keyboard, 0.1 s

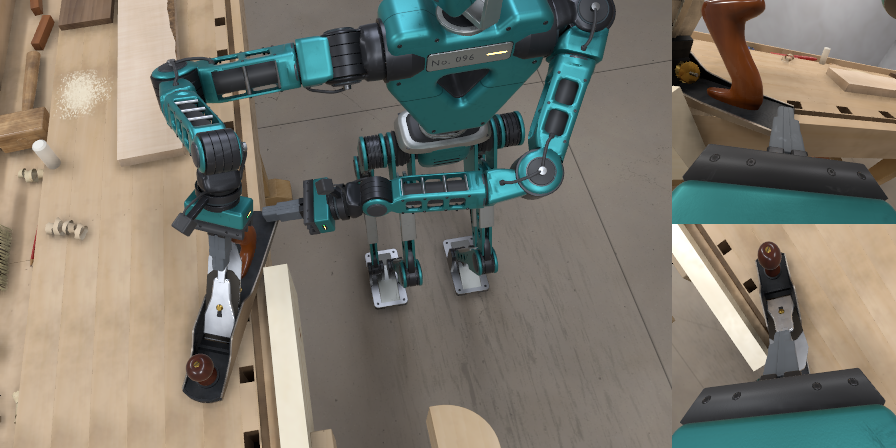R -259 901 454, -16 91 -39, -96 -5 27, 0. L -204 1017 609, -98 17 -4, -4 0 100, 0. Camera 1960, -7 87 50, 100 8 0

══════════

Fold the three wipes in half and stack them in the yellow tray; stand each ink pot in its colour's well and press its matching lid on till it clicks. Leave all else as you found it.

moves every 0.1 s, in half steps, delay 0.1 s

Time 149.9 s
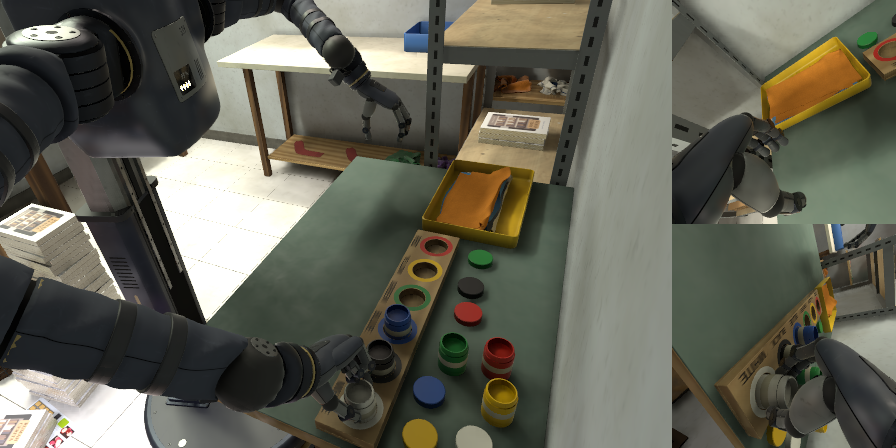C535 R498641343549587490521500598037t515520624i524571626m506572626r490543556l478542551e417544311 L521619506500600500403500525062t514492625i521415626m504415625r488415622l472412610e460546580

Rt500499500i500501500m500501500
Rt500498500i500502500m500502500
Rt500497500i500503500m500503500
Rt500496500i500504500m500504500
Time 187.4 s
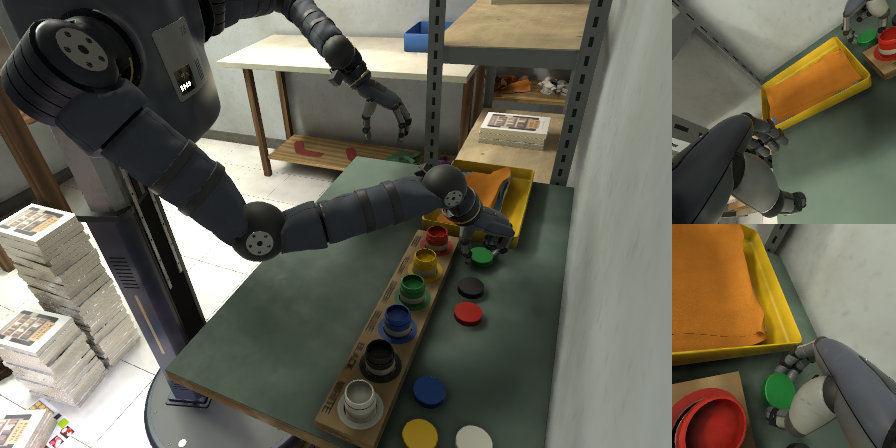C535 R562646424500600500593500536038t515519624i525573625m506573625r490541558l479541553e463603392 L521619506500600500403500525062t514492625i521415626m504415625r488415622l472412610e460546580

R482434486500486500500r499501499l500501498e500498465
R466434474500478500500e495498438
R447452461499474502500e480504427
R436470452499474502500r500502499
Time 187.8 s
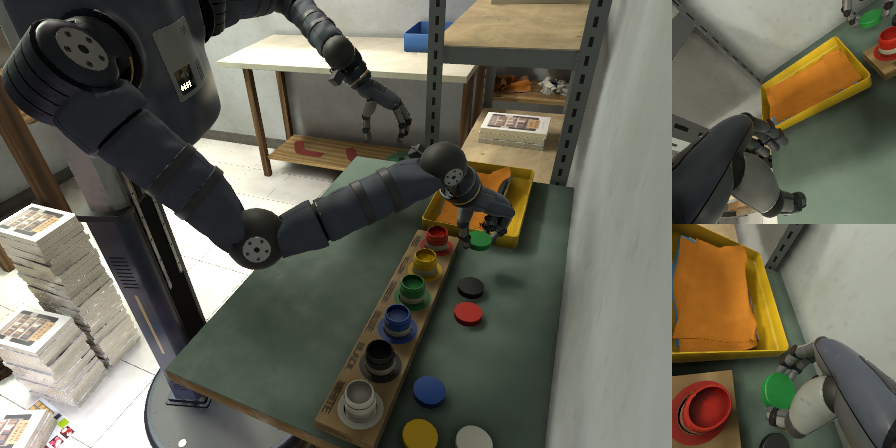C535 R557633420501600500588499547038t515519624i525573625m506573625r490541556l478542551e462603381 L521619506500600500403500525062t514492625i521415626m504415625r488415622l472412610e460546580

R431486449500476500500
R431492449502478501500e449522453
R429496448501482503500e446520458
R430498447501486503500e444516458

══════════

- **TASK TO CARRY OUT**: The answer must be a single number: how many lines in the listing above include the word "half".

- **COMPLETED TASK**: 2